Scientific classification
- Kingdom: Animalia
- Phylum: Chordata
- Class: Mammalia
- Infraclass: Placentalia
- Order: Artiodactyla
- Family: Bovidae
- Subfamily: Hippotraginae
- Genus: Hippotragus
- Species: H. niger
- Binomial name: Hippotragus niger (Harris, 1838)

= Sable antelope =

- Authority: (Harris, 1838)
- Conservation status: LC

Species of mammal

The sable antelope (Hippotragus niger) is a large antelope which inhabits wooded savanna in East and Southern Africa, from the south of Kenya to South Africa, with a separated population in Angola.

==Taxonomy==
The sable antelope shares the genus Hippotragus with the extinct bluebuck (H. leucophaeus) and the roan antelope (H. equinus), and is a member of the family Bovidae.
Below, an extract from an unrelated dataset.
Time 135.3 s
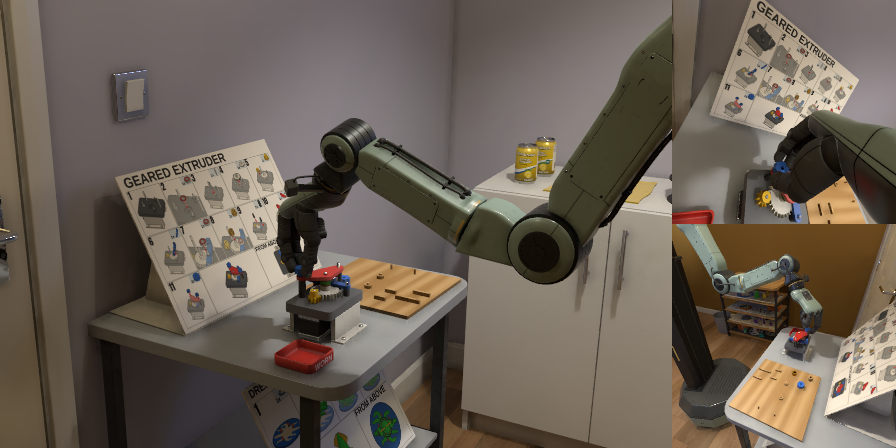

In 1996, an analysis of mitochondrial DNA extracted from a mounted specimen of the bluebuck showed that it is outside the clade containing the roan and sable antelopes. The cladogram below shows the position of the sable antelope among its relatives, following the 1996 analysis:

===Subspecies===
Hipotragus niger has four subspecies:

- The southern sable antelope (H. n. niger; also known as the common sable antelope, black sable antelope, Matsetsi sable antelope or South Zambian sable antelope) is regarded as the nominate subspecies, as it was the first one to be described and named in 1838. Often referred to as the black sable antelope because it tends to have the darkest coat, this subspecies occurs south of the Zambezi River, particularly in northern Botswana and in large numbers in the Matsetsi Valley of Zimbabwe, but it is also found in South Africa. In South Africa, most of the commercial sable antelope farmers crossed their Matsetsi sable antelope (indigenous to South Africa) with Zambian sable antelope in the hope to move nearer to the nearly extinct giant sable antelope (that was larger with bigger horns). Currently, only about 15% pure Matsetsi sable antelopes are thought to exist in South Africa. The Matsetsi sable antelope population in Zimbabwe is only 450 (down from 24,000 in 1994). The sable antelope population in South Africa is about 7,000 (commercial and in reserves). Therefore, the Matsetsi sable antelope population apparently is less than 1,500 and declining. However, most of the sable antelope in the reserves are pure Matsetsi sable antelope. Anglo-American recently started a program of breeding pure Matsetsi sable antelope commercially and keeping them pure.
- The giant sable antelope (H. n. variani; also known as the royal sable antelope) is so named because both sexes are larger and their horns are recognizably longer. It is found only in a few remaining localities in central Angola. It is classified as Critically Endangered on the IUCN Red List and is listed on Appendix I of CITES.
- The Zambian sable antelope (H. n. kirkii; also known as the West Zambian sable antelope or West Tanzanian sable antelope) occurs in central Angola, western Zambia and Malawi and has the largest geographic range of the four subspecies, which extends north of the Zambezi River through Zambia, the eastern Democratic Republic of the Congo and Malawi into southwestern Tanzania. It is classified as Vulnerable.
- The eastern sable antelope (H. n. roosevelti; also known as the Shimba sable antelope) is the smallest of the four subspecies. It occurs in the coastal hinterlands of southern Kenya, particularly in the Shimba Hills National Reserve, and ranges through the region east of Tanzania's eastern escarpment and into northern Mozambique.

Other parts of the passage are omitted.